7 ways to win over the national media

Despite the decline in national print media circulations, national media – whether TV, radio, print or online – is still seen by organisations as a massive PR opportunity.

Here are seven tips on how to win over the national media and give your PR campaign a huge boost:

1 – Take an interest in what journalists are writing about or programmes they’re producing. Google reports and articles they’ve produced or see what they are saying on social. Reference relevant pieces that they’ve generated in any pitches you run by them.

2 – If you think your story has it all, offer it on an exclusive basis, particularly in today’s 24/7 media landscape where different channels compete to be the first to break news.

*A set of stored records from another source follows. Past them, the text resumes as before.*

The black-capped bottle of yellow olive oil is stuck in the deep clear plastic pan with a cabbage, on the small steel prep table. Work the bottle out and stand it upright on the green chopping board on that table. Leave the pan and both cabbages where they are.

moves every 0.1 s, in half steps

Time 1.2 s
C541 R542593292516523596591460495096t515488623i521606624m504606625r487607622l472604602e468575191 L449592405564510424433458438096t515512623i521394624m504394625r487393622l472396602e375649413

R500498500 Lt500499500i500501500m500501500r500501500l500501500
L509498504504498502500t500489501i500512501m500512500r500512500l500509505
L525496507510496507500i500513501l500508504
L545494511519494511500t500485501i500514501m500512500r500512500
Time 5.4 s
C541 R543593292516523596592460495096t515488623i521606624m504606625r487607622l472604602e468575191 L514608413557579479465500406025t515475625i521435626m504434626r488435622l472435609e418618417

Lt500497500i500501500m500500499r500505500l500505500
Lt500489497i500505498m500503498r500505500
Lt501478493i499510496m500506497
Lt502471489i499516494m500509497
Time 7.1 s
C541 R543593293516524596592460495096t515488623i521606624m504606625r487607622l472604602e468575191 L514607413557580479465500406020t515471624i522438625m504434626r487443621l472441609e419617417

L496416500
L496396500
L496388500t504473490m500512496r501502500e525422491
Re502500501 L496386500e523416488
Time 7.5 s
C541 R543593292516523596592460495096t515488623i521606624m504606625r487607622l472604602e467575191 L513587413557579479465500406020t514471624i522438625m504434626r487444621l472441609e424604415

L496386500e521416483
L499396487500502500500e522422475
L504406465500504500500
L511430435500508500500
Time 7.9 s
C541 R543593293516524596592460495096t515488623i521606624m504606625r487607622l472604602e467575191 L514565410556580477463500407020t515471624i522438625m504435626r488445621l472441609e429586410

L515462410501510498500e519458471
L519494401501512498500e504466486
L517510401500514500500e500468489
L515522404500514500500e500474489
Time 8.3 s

But remember, your story has to really stand out if it is going to be sought after.

3 – Follow journalists on social media, particularly Twitter and LinkedIn. More often than not they will connect with you. Some journalists also put out requests for interviews and contributions for reports they are working on via their personal social media accounts.

4 – Don’t just send a press release to journalists which focuses on your brand and a couple of supporting quotes. Pitch in a story package, which not only presents an opportunity for your brand but offers up other third party interviewees and provides captivating facts for background. Think like a media newsroom. What content would bring your story to life and make it compelling? For example, your business might have conducted some interesting research into the state of the high street. Line up and offer perspectives from retailers, a relevant trade association, property developers and landlords. We recently launched the world’s first wireless and in-heart microcomputer for a client, which dramatically improves the quality of life to people living with heart failure. We didn’t just sell-in as a product innovation but worked with a leading hospital to carry out the first implant and lined up interviews with the cardiologist performing the procedure as well as the patient. We also provided data that showed that the number of people dying from heart and circulatory diseases before the age of 75 was rising for the first time in 50 years to give the story added currency.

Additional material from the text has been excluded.